跳转至主要内容

Insert Idempotency

Since Timeplus Enterprise v2.4 there are new settings idempotent_id and enable_idempotent_processing:

  • INSERT INTO .. SETTINGS idempotent_id='..' VALUES ..
  • 选择... FROM .. SETTINGS enable_idempotent_processing=true

These settings allow you to define a unique ID for each batch INSERT. Sending the data with the same value of idempotent_id won't result in duplicated data in the target stream. You can retry safely with those settings.

Here is an example.

Create a stream for testing

Let's create a stream with 2 columns:

CREATE STREAM test_stream(`i` int,  `v` string)

This is an append-only stream. You can insert duplicated data, e.g.
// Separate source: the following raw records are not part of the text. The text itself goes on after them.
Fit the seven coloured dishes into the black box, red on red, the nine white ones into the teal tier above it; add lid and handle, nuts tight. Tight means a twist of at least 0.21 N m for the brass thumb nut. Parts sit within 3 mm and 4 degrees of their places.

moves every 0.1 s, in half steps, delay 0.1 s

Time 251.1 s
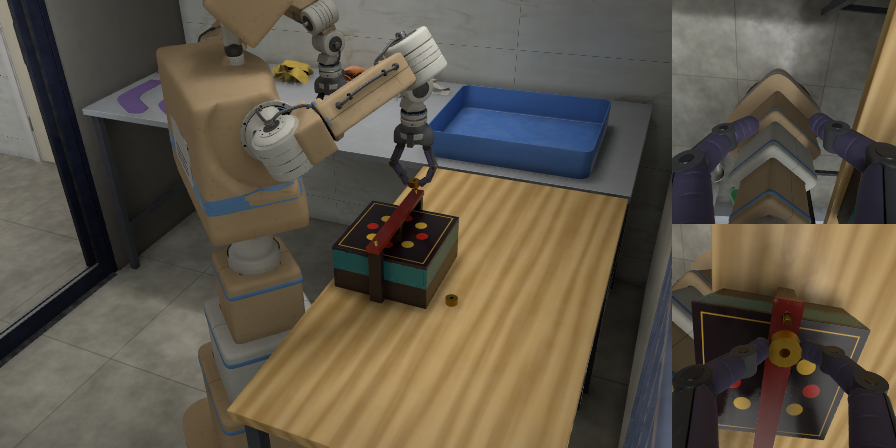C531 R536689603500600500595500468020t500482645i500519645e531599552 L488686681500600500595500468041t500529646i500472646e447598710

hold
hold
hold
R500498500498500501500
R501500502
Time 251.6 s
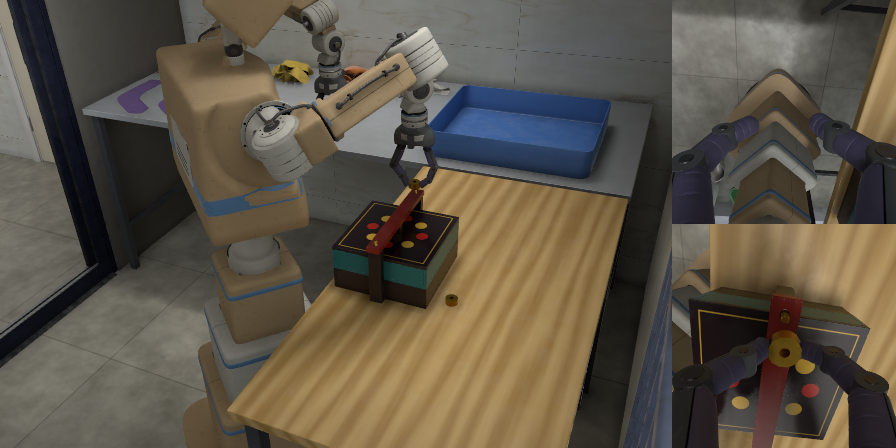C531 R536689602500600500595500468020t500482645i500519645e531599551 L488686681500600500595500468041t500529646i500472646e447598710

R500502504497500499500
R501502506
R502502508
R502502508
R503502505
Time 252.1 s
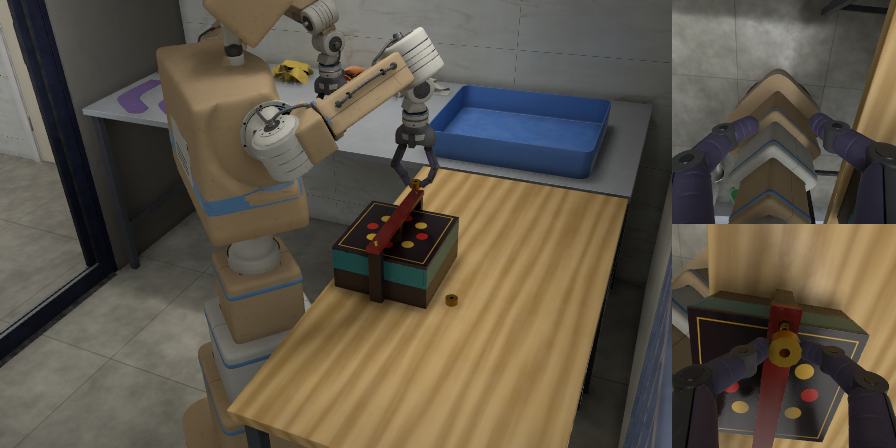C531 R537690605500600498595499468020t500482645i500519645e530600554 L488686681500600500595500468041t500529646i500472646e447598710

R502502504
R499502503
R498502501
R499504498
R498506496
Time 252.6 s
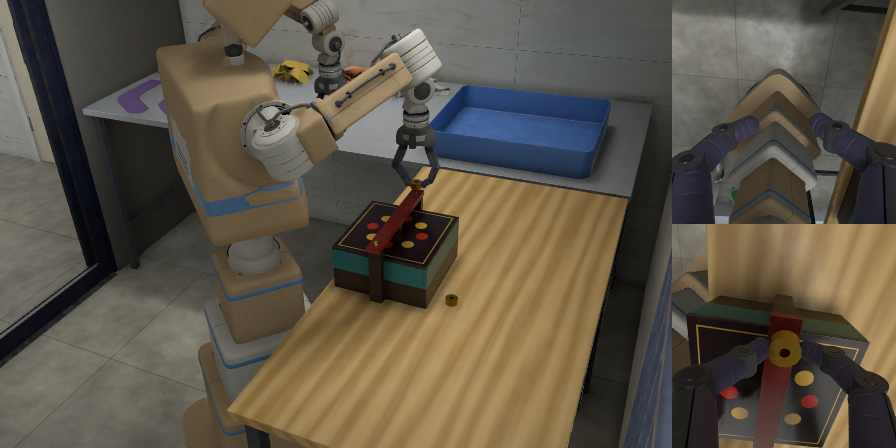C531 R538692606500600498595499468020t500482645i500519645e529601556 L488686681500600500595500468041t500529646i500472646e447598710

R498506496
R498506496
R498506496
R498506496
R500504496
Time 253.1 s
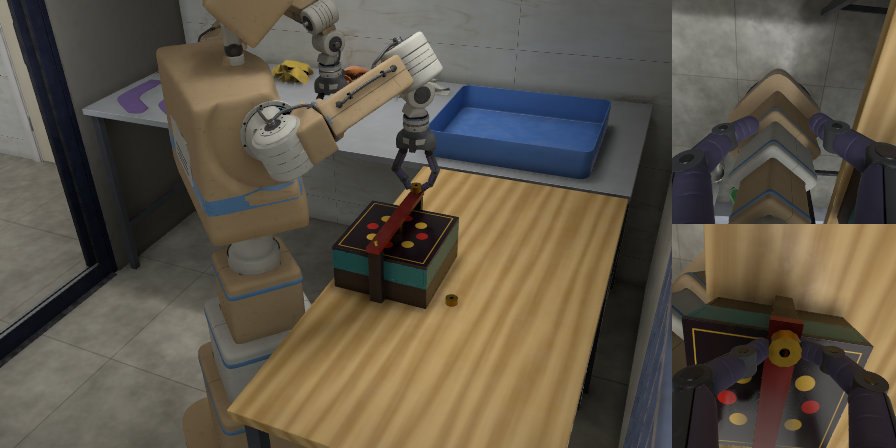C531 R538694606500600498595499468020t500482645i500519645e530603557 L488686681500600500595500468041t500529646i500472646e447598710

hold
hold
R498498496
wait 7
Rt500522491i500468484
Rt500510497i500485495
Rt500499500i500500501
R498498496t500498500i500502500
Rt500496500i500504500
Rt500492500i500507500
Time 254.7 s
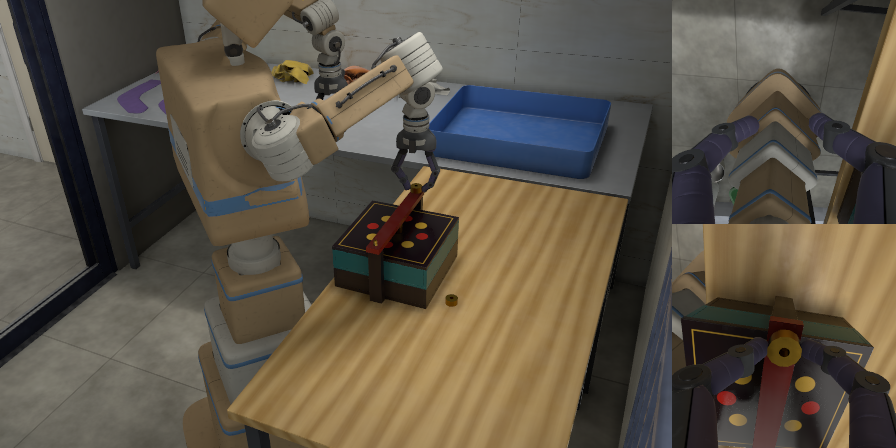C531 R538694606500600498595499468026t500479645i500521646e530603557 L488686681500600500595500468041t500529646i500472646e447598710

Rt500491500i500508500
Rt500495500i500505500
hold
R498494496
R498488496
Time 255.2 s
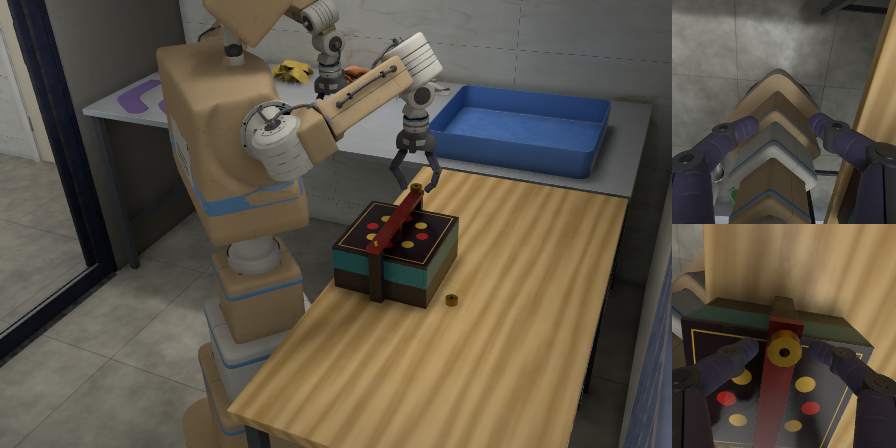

INSERT INTO test43_stream (i, v) VALUES (1, 'a') (1, 'a')

Insert with idempotent_id

Recreate the stream if you have inserted any data. You can run the following SQL multiple times:

INSERT INTO test_stream (i, v) SETTINGS idempotent_id = 'batch1' VALUES (1, 'a') (2, 'b');

Then run

SELECT count() FROM table(test_stream)

You will get 2.

If you remove SETTINGS idempotent_id = 'batch1' and run the SQL again, duplicated data will be inserted.

Streaming SQL with enable_idempotent_processing

When you insert data with idempotent_id, querying the stream with table function will retrieve the historical data of the stream, without duplication. However if you run:

SELECT count() FROM test_stream

Every time you run the INSERT SQL, no matter with idempotent_id or not, a bigger count number will be returned. To enable idempotent processing, set the flag to true in the Streaming SQL, e.g.

SELECT count() FROM test_stream SETTINGS enable_idempotent_processing=true;

With this setting, your Streaming SQL will only emit results when it accepts new data.